Die Geschichte geht da weiter, wo „Nach dem Sommer“ geendet hat. Sam ist geheilt und ein Mensch. Doch schon der Prolog verrät (leider), dass nun nicht alles einfach und schön bleiben wird. Im Gegensatz zu Band 1 wird hier nicht nur die Sicht von Sam und Grace geschildert, sondern es werden zwei weitere Perspektiven eingeführt, die von Isabel und Cole. Wer Cole ist, enthüllt sich erst nach und nach, Isabel hingegen ist ja schon aus dem ersten Band bekannt.

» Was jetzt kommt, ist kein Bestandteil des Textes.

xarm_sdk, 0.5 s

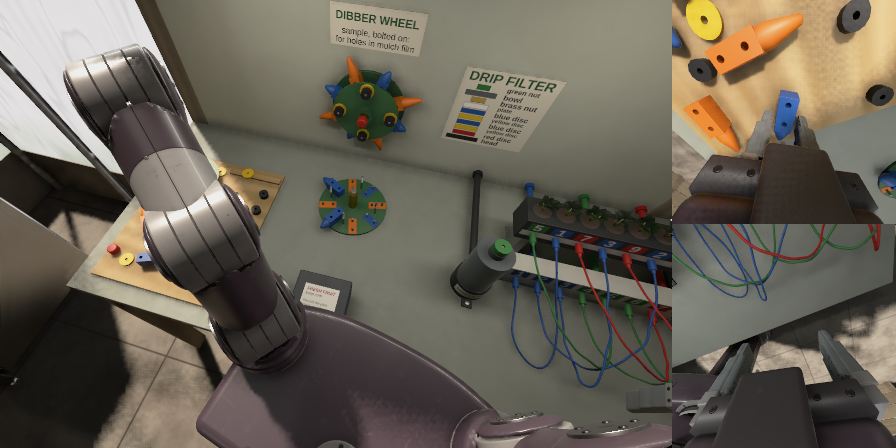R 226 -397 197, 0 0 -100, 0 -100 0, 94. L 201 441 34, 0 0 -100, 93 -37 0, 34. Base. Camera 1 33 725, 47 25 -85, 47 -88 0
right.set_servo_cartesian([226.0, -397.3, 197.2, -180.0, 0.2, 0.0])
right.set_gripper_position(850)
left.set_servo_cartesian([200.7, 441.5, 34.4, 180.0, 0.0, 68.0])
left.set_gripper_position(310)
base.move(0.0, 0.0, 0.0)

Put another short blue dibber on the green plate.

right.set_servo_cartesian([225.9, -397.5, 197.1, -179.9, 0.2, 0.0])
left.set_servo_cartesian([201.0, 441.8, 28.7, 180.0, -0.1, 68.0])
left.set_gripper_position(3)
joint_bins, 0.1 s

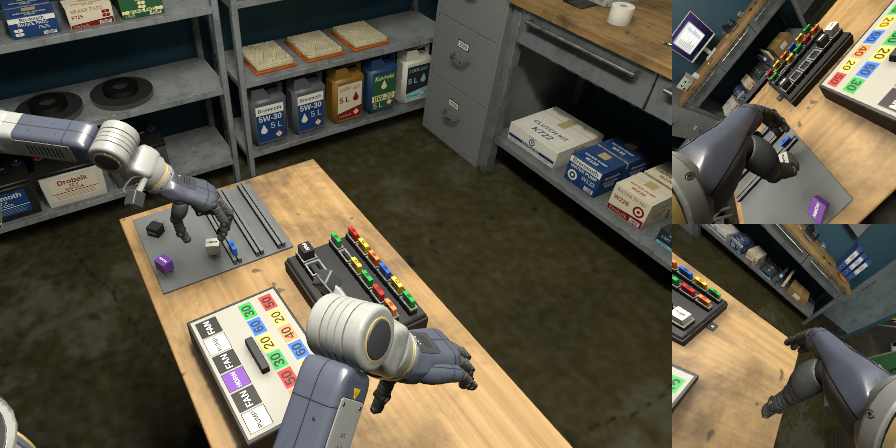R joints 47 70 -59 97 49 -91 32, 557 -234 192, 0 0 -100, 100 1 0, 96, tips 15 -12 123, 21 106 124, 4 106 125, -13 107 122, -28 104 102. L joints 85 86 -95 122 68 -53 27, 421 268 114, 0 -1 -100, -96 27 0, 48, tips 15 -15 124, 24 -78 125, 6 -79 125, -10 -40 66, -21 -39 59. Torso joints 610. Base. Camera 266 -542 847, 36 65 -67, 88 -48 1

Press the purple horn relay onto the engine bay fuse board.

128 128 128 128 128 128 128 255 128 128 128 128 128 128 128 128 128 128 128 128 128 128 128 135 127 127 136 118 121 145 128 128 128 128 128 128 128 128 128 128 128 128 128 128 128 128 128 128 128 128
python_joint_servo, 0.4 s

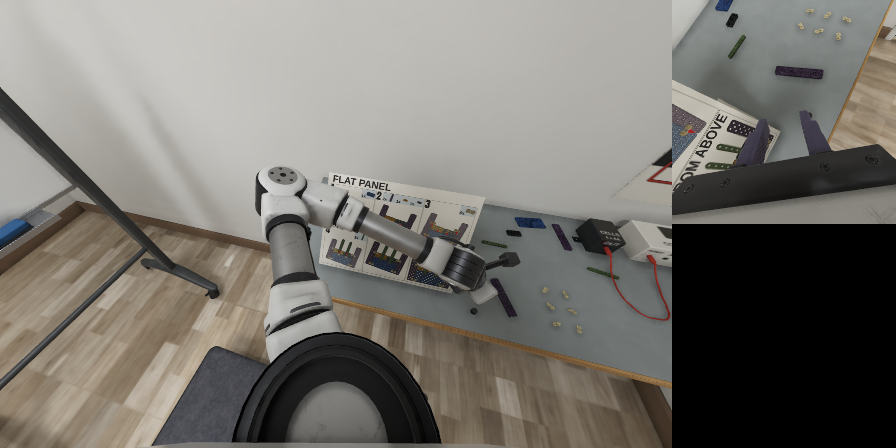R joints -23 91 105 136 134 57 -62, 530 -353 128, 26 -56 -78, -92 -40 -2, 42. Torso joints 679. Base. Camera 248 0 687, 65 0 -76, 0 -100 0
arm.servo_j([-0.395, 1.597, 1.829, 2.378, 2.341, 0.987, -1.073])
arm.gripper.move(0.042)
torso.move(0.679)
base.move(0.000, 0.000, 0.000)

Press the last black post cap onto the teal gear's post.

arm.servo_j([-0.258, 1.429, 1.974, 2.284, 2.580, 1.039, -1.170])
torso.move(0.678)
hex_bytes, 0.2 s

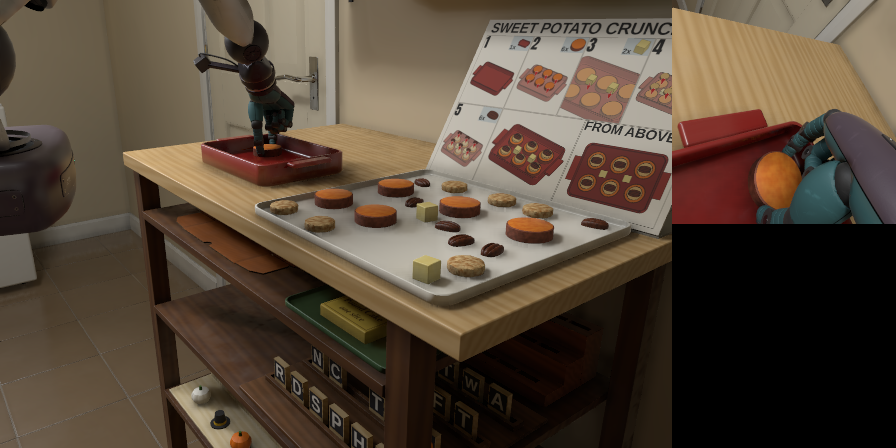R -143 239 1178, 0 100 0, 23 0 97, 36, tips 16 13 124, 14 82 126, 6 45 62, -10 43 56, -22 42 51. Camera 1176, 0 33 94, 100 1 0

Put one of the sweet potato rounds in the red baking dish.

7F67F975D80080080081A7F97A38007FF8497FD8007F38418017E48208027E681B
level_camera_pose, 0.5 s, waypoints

Eigentlich möchte ich hier gar nichts weiter zum Inhalt schreiben, denn Prolog und Klappentext verraten ja eh schon zu viel.

Meine Meinung:

Nach dem zauberhaften „Nach dem Sommer“ war ich schon sehr gespannt auf diesen Nachfolger. Die Sprache der Autorin ist auch wieder wundervoll und die ersten Seiten flogen nur so dahin. Doch nach und nach verlor die Geschichte leider an Fahrt. Gerade die Hauptcharaktere Sam und Grace konnten mich in dieser Fortsetzung nicht überzeugen und blieben mir zu blass. Unterhaltsam wurde die Erzählung eher durch Cole und Isabel, die Witz und Spannung ins Geschehen brachten.

Irgendwie hinterlässt das Buch bei mir den faden Beigeschmack, nur eine Überleitung zum unvermeidlichen Band 3 zu sein. Dass am Ende reichlich offene Fragen und nicht zu Ende geführte Handlungsstränge bleiben, verstärkt diesen Eindruck. Vielleicht wäre es besser gewesen, die Geschichte gar nicht zwanghaft als Trilogie anzulegen, denn eigentlich war das Ende von Nach dem Sommer wunderschön und völlig ausreichend.